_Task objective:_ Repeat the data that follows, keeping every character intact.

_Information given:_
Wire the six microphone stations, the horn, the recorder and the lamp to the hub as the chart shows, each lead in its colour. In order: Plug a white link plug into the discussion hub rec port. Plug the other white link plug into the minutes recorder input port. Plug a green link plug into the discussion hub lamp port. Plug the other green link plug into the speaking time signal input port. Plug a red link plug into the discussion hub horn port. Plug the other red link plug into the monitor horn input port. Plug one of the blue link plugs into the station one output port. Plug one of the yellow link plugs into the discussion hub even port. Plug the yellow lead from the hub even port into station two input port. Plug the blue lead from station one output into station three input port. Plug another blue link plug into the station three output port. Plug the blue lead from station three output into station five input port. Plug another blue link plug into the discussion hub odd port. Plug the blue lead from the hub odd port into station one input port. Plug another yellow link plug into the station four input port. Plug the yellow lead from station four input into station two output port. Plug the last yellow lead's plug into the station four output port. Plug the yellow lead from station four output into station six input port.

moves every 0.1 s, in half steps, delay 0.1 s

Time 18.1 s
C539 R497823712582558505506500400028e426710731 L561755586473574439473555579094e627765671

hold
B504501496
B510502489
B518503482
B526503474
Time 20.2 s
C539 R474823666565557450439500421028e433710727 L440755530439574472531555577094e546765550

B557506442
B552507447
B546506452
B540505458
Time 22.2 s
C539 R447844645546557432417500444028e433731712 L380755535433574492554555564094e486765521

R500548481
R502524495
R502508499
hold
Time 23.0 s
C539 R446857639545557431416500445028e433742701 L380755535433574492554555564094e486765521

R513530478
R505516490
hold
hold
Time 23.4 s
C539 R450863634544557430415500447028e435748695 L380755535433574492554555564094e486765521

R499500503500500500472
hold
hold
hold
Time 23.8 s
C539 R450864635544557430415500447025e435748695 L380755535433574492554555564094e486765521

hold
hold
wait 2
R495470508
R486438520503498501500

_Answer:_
Wire the six microphone stations, the horn, the recorder and the lamp to the hub as the chart shows, each lead in its colour. In order: Plug a white link plug into the discussion hub rec port. Plug the other white link plug into the minutes recorder input port. Plug a green link plug into the discussion hub lamp port. Plug the other green link plug into the speaking time signal input port. Plug a red link plug into the discussion hub horn port. Plug the other red link plug into the monitor horn input port. Plug one of the blue link plugs into the station one output port. Plug one of the yellow link plugs into the discussion hub even port. Plug the yellow lead from the hub even port into station two input port. Plug the blue lead from station one output into station three input port. Plug another blue link plug into the station three output port. Plug the blue lead from station three output into station five input port. Plug another blue link plug into the discussion hub odd port. Plug the blue lead from the hub odd port into station one input port. Plug another yellow link plug into the station four input port. Plug the yellow lead from station four input into station two output port. Plug the last yellow lead's plug into the station four output port. Plug the yellow lead from station four output into station six input port.

moves every 0.1 s, in half steps, delay 0.1 s

Time 18.1 s
C539 R497823712582558505506500400028e426710731 L561755586473574439473555579094e627765671

hold
B504501496
B510502489
B518503482
B526503474
Time 20.2 s
C539 R474823666565557450439500421028e433710727 L440755530439574472531555577094e546765550

B557506442
B552507447
B546506452
B540505458
Time 22.2 s
C539 R447844645546557432417500444028e433731712 L380755535433574492554555564094e486765521

R500548481
R502524495
R502508499
hold
Time 23.0 s
C539 R446857639545557431416500445028e433742701 L380755535433574492554555564094e486765521

R513530478
R505516490
hold
hold
Time 23.4 s
C539 R450863634544557430415500447028e435748695 L380755535433574492554555564094e486765521

R499500503500500500472
hold
hold
hold
Time 23.8 s
C539 R450864635544557430415500447025e435748695 L380755535433574492554555564094e486765521

hold
hold
wait 2
R495470508
R486438520503498501500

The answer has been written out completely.